O chefe de departamento de Prevenção de Violência e Proteção dos Direitos da Crianças do Instituto Nacional da Criança (Inac), Bruno Pedro, considera grave o problema que atinge todo o país e classes sociais, com maior destaque para as províncias de Luanda (2.102), Benguela (1.281), Huíla (246) e Huambo (562).
De acordo com Bruno Pedro, os casos abrangem desde professores, pastores (religiosos), jornalistas, taxistas, polícias e militares, sendo estas duas classes profissionais as mais denunciadas.
"Estamos satisfeitos porque há agora uma colaboração muito grande com esses dois órgãos [polícia e forças armadas], porque todas as situações tão logo os responsáveis tenham conhecimento, por um lado, denunciam e encaminham para aqui. Por outro lado, temos sido recorrentemente solicitados para fazer trabalhos de sensibilização, de informação", observou.
"A fuga à paternidade (...) tem sido o tipo de violência contra criança que mais se pratica nos nossos registos", disse Bruno Pedro.
Segundo o assistente social, o problema é grave, porque a ausência do pai e, em alguns casos, também abandono por parte das mães, deixa traumas nas crianças que podem tornar-se futuros cidadãos "desprovidos de várias habilidades para viverem socialmente".
"Hoje, nós olhamos para a crise no seio das famílias e da sociedade, mas precisamos nos questionar que tipo de cidadãos é que temos, sendo que uma boa parte deles vêm de um contexto em que foram vítimas da fuga à paternidade", frisou.
Para Bruno Pedro, os números estão aquém da realidade, apesar de irem aumentando as denúncias, salientando que se verifica um aumento do número de crianças na rua, que dizem ter família.

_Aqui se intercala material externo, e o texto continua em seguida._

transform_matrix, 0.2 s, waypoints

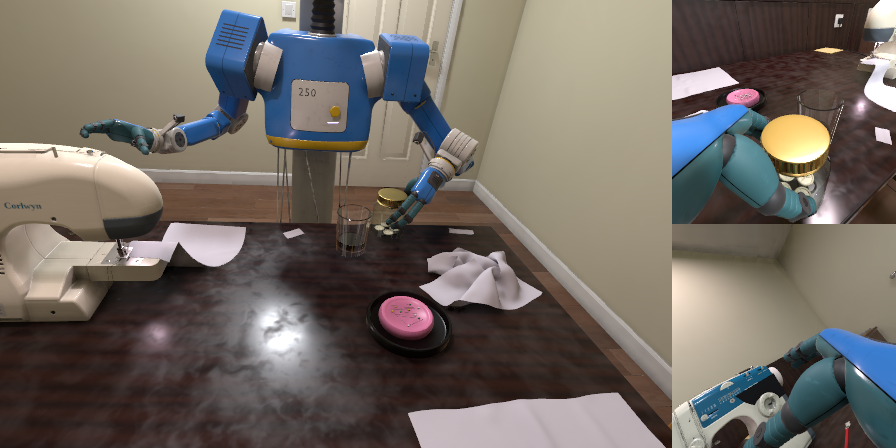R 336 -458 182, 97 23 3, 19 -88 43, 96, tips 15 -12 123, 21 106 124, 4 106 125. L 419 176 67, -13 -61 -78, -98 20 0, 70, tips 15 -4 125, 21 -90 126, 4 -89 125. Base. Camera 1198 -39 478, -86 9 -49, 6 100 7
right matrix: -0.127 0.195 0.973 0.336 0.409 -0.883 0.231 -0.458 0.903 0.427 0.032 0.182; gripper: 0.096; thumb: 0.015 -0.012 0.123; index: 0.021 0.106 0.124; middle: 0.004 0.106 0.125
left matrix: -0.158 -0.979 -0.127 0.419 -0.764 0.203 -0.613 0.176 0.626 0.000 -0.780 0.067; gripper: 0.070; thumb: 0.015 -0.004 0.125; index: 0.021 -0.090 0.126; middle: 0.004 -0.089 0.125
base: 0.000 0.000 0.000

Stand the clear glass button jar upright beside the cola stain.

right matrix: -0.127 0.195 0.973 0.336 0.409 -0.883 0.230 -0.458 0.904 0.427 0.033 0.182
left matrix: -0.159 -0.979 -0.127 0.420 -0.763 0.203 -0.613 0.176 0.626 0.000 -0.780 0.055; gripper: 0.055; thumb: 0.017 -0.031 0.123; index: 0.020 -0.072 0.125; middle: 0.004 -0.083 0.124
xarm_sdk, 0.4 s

"Temos situações nos bairros de muitas crianças que à noite circulam desacompanhadas, atravessam de uma província para outra sozinhas. Reconhecemos um ambiente de muita fragilidade e que dá azo a que muitas crianças sejam vítimas de rapto, tráfico, abuso sexual, atropelamento e outras coisas", disse.
O ambiente familiar, as competências familiares, precisam ser fortalecidas, prosseguiu o responsável, acrescentando que são alegadas como causas para a fuga à paternidade, o desemprego, a insuficiência de recursos quando arranjam outra família, dúvidas sobre a paternidade, disputa da guarda da criança, entre outras.

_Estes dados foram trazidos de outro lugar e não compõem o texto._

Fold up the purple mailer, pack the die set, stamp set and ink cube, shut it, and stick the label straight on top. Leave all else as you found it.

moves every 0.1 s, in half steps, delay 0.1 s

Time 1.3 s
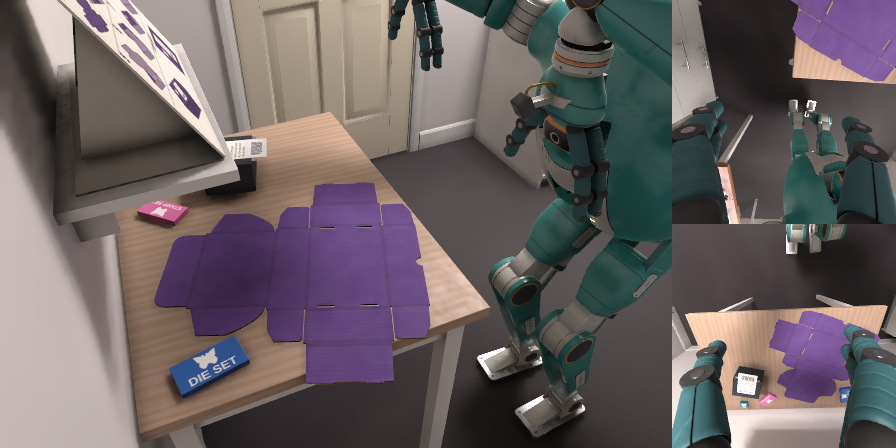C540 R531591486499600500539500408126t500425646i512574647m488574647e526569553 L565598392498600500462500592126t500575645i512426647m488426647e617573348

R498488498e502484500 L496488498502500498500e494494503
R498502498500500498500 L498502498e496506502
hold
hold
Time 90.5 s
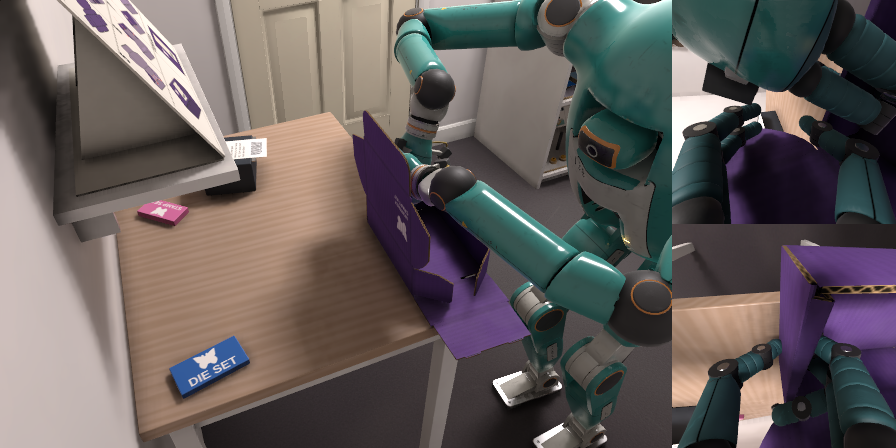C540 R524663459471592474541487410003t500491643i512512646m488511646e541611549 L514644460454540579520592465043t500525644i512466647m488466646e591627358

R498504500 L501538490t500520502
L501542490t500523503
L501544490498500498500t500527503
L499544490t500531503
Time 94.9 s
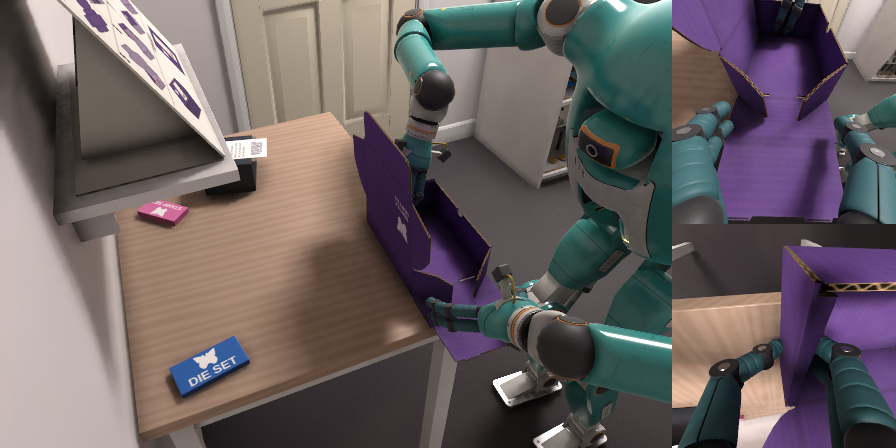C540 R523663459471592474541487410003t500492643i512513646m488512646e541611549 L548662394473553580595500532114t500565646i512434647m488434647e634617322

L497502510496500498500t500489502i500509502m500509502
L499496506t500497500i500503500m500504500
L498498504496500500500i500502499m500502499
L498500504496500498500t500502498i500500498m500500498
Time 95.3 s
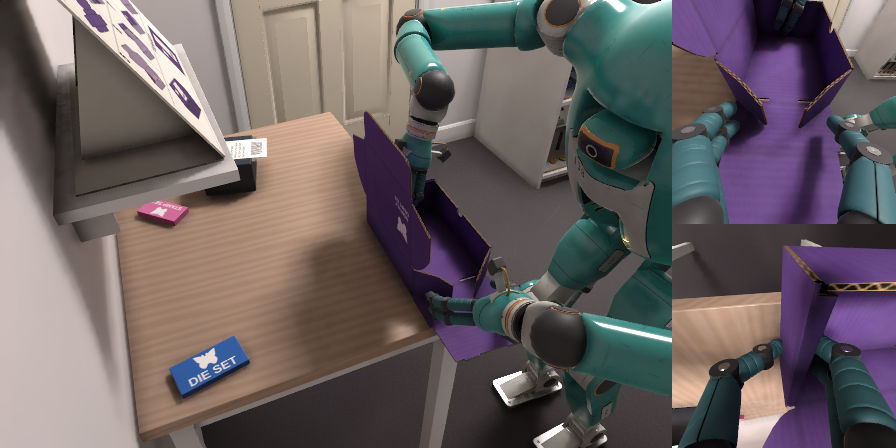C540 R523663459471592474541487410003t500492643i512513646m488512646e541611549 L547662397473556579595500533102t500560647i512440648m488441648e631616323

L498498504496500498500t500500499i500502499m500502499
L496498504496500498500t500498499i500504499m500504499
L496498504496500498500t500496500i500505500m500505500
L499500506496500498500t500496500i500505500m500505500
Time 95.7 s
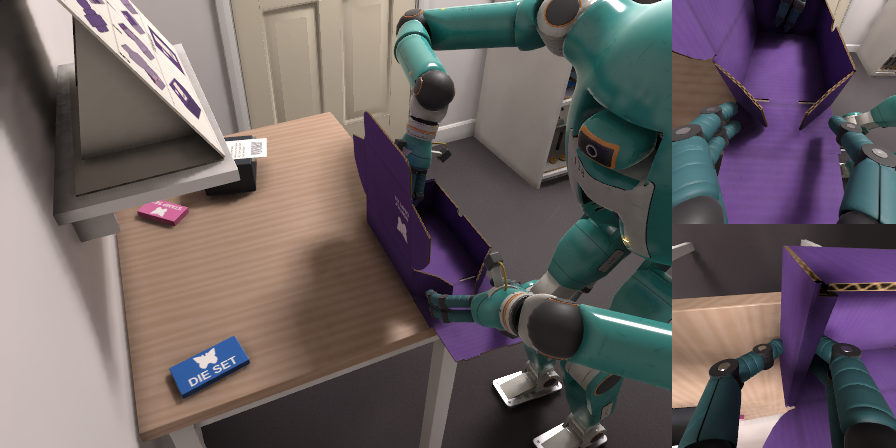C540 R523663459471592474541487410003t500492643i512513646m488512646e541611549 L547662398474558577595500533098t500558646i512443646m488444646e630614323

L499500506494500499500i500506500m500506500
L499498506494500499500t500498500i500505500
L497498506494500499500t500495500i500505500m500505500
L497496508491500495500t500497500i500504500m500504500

"Temos situações concretas de pais, até pais com estudo superior, que simplesmente não aceitam assumir a paternidade porque acreditam que essa criança seja fruto de uma situação de feitiçaria ou coisas relacionadas com isso, são várias as situações", realçou.
Apesar de os juristas separarem os casos, considerando a fuga à paternidade como falta de reconhecimento legal das crianças distinta da falta de prestação de alimentos, o INAC junta as duas realidades, reconhecendo que é maior o número daqueles que não dão sustento aos filhos.
"Isso [registo civil] também nos preocupa. O registo é importante para garantir que ela tenha acesso a outros direitos, mas a falta de prestação de alimentos é determinante para a vida da criança", comentou.
Em 2024, de acordo com Bruno Pedro, preocupou também o aumento de casos de exploração do trabalho infantil (2.875), a violência física (1.722), a violência psicológica (875), a violência sexual (649), entre outros casos relacionados à violência contra a criança.
"Precisamos muito de sensibilização, porque há uma consciência de normalização de violência contra a criança, que precisamos desmistificar", apelou.
"Muitas vezes é falta de informação, de formação, da cultura jurídica das pessoas, de conhecimento sobre a psicologia do desenvolvimento (...) há crianças que podem vir ao mundo com alguma deficiência, podem ser autistas, e por não entendermos isso acusamos de feitiçaria", observou.